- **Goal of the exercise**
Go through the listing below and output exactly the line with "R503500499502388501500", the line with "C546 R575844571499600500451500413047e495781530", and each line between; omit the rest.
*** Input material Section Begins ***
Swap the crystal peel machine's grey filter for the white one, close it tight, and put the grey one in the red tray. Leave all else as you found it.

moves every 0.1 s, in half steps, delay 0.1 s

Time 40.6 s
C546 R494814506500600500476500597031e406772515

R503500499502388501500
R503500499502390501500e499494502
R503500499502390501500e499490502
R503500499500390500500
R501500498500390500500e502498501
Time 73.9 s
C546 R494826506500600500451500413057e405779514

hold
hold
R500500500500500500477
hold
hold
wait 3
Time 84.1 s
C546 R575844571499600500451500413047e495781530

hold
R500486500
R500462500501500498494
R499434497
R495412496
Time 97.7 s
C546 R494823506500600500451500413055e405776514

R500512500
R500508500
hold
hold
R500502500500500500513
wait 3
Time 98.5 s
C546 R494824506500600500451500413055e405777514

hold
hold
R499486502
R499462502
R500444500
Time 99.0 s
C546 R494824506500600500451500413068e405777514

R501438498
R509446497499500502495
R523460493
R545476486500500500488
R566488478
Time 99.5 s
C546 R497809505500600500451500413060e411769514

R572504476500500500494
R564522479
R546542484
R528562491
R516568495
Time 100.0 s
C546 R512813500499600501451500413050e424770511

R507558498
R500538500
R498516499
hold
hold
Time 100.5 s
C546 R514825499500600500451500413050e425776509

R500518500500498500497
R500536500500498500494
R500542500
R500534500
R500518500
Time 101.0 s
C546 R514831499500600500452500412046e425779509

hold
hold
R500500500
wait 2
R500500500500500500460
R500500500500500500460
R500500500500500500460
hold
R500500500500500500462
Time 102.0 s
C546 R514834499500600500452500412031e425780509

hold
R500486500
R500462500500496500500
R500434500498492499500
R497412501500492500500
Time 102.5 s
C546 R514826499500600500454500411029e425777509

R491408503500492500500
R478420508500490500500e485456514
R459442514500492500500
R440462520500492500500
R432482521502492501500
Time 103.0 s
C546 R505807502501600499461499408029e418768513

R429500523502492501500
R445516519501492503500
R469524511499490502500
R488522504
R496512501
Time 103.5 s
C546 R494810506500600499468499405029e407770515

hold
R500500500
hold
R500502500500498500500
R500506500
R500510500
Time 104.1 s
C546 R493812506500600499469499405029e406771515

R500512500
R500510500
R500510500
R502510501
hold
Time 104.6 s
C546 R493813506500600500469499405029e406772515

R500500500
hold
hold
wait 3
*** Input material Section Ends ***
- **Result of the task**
R503500499502388501500
R503500499502390501500e499494502
R503500499502390501500e499490502
R503500499500390500500
R501500498500390500500e502498501
Time 73.9 s
C546 R494826506500600500451500413057e405779514

hold
hold
R500500500500500500477
hold
hold
wait 3
Time 84.1 s
C546 R575844571499600500451500413047e495781530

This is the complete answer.